Search code examples
rlarge-data

How to read large dataset in R


Possible Duplicate:
Quickly reading very large tables as dataframes in R

Hi,

trying to read a large dataset in R the console displayed the follwing errors:

data<-read.csv("UserDailyStats.csv", sep=",", header=T, na.strings="-", stringsAsFactors=FALSE)
> data = data[complete.cases(data),]
> dataset<-data.frame(user_id=as.character(data[,1]),event_date= as.character(data[,2]),day_of_week=as.factor(data[,3]),distinct_events_a_count=as.numeric(as.character(data[,4])),total_events_a_count=as.numeric(as.character(data[,5])),events_a_duration=as.numeric(as.character(data[,6])),distinct_events_b_count=as.numeric(as.character(data[,7])),total_events_b=as.numeric(as.character(data[,8])),events_b_duration= as.numeric(as.character(data[,9])))
Error: cannot allocate vector of size 94.3 Mb
In addition: Warning messages:
1: In data.frame(user_msisdn = as.character(data[, 1]), calls_date = as.character(data[,  :
  NAs introduced by coercion
2: In data.frame(user_msisdn = as.character(data[, 1]), calls_date = as.character(data[,  :
  NAs introduced by coercion
3: In class(value) <- "data.frame" :
  Reached total allocation of 3583Mb: see help(memory.size)
4: In class(value) <- "data.frame" :
  Reached total allocation of 3583Mb: see help(memory.size)

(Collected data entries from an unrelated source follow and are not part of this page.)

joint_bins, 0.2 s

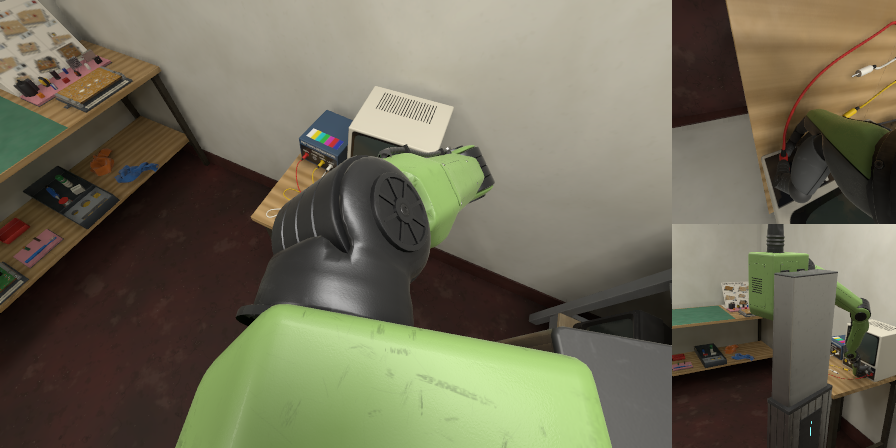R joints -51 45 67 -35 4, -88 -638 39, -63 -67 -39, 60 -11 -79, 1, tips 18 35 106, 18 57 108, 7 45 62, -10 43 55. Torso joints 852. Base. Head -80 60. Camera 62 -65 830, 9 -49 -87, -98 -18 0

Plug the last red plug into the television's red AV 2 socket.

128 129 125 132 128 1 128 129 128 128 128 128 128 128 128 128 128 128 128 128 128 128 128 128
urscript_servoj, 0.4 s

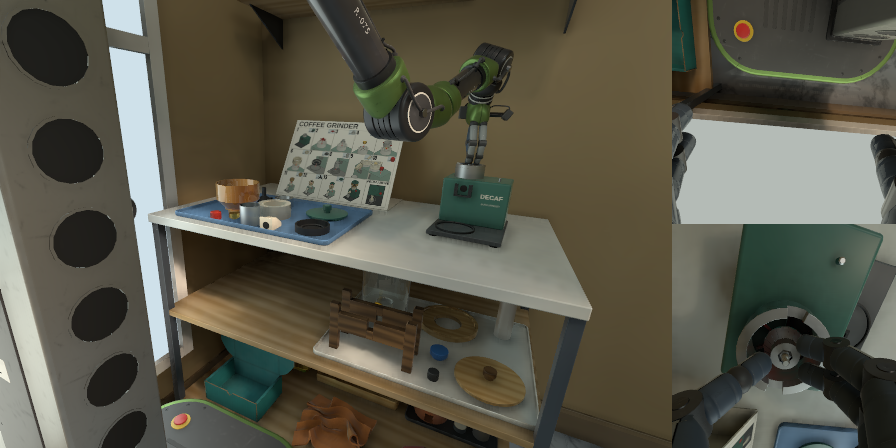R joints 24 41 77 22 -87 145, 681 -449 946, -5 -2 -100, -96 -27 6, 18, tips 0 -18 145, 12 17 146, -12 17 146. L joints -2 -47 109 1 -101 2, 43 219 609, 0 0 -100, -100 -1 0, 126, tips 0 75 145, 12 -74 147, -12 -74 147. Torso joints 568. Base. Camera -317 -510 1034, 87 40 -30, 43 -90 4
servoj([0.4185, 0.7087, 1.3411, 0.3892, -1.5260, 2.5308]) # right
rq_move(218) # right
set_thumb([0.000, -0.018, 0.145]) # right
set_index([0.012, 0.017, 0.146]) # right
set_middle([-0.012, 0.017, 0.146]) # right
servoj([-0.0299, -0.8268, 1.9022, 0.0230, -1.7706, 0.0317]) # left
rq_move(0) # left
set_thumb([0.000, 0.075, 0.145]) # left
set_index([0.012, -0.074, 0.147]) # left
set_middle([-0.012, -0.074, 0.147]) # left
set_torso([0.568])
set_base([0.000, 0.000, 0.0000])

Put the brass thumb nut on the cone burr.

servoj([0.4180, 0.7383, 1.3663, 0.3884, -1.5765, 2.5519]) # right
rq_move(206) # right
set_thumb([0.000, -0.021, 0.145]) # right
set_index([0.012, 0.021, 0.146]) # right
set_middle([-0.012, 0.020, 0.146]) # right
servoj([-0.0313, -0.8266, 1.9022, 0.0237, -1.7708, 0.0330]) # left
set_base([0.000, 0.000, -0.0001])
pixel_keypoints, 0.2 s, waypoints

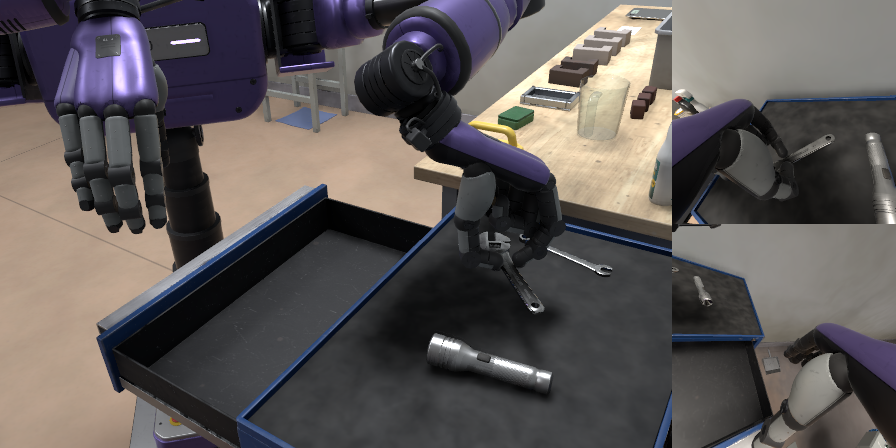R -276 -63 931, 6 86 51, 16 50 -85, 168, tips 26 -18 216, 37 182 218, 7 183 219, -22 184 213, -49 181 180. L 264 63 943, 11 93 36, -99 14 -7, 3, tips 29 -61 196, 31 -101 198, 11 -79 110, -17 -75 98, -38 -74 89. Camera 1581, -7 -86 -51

Does anyone know how to read large datasets? The size of UserDailyStats.csv is approximately 2GB.


Solution

  • Sure:

    1. Get a bigger computer, in particular more ram
    2. Run a 64-bit OS, see 1) about more ram now that you can use it
    3. Read only the columns you need
    4. Read fewer rows
    5. Read the data in binary rather than re-parsing 2gb (which is mighty inefficient).

    There is also a manual for this at the R site.